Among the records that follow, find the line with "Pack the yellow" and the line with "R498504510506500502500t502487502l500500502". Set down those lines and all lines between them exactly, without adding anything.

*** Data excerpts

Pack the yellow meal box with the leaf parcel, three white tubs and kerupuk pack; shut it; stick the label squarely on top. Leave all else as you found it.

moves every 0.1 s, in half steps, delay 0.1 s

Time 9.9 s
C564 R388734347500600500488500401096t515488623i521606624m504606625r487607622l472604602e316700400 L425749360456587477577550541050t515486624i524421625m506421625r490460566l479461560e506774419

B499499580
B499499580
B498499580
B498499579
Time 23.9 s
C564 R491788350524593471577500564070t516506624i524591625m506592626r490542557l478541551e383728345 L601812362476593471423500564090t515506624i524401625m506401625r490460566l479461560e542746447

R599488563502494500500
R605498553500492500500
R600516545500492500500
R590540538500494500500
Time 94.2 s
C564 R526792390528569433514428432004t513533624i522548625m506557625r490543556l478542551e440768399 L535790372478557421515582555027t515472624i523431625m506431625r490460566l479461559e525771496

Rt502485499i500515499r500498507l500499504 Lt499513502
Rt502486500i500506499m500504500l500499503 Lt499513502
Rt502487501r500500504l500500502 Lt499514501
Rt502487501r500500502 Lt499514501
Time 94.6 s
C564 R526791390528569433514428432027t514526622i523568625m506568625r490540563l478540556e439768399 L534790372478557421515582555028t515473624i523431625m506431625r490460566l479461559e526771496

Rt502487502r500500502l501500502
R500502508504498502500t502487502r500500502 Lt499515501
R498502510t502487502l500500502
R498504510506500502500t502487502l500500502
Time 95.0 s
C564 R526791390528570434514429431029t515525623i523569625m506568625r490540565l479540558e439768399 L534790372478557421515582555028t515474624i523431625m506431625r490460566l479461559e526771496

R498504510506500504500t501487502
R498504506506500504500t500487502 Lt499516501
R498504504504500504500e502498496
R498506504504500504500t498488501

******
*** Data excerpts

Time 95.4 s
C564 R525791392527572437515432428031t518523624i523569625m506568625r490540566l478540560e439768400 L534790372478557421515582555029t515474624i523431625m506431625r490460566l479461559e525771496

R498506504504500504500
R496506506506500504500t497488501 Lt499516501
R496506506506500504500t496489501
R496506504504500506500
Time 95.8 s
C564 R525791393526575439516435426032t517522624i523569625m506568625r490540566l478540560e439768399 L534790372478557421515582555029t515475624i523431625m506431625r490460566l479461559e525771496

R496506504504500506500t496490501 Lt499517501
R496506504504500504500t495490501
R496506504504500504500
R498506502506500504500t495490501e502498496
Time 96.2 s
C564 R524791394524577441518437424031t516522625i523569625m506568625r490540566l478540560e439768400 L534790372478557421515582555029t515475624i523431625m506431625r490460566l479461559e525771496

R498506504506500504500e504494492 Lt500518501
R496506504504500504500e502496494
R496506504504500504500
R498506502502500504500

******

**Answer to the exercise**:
Pack the yellow meal box with the leaf parcel, three white tubs and kerupuk pack; shut it; stick the label squarely on top. Leave all else as you found it.

moves every 0.1 s, in half steps, delay 0.1 s

Time 9.9 s
C564 R388734347500600500488500401096t515488623i521606624m504606625r487607622l472604602e316700400 L425749360456587477577550541050t515486624i524421625m506421625r490460566l479461560e506774419

B499499580
B499499580
B498499580
B498499579
Time 23.9 s
C564 R491788350524593471577500564070t516506624i524591625m506592626r490542557l478541551e383728345 L601812362476593471423500564090t515506624i524401625m506401625r490460566l479461560e542746447

R599488563502494500500
R605498553500492500500
R600516545500492500500
R590540538500494500500
Time 94.2 s
C564 R526792390528569433514428432004t513533624i522548625m506557625r490543556l478542551e440768399 L535790372478557421515582555027t515472624i523431625m506431625r490460566l479461559e525771496

Rt502485499i500515499r500498507l500499504 Lt499513502
Rt502486500i500506499m500504500l500499503 Lt499513502
Rt502487501r500500504l500500502 Lt499514501
Rt502487501r500500502 Lt499514501
Time 94.6 s
C564 R526791390528569433514428432027t514526622i523568625m506568625r490540563l478540556e439768399 L534790372478557421515582555028t515473624i523431625m506431625r490460566l479461559e526771496

Rt502487502r500500502l501500502
R500502508504498502500t502487502r500500502 Lt499515501
R498502510t502487502l500500502
R498504510506500502500t502487502l500500502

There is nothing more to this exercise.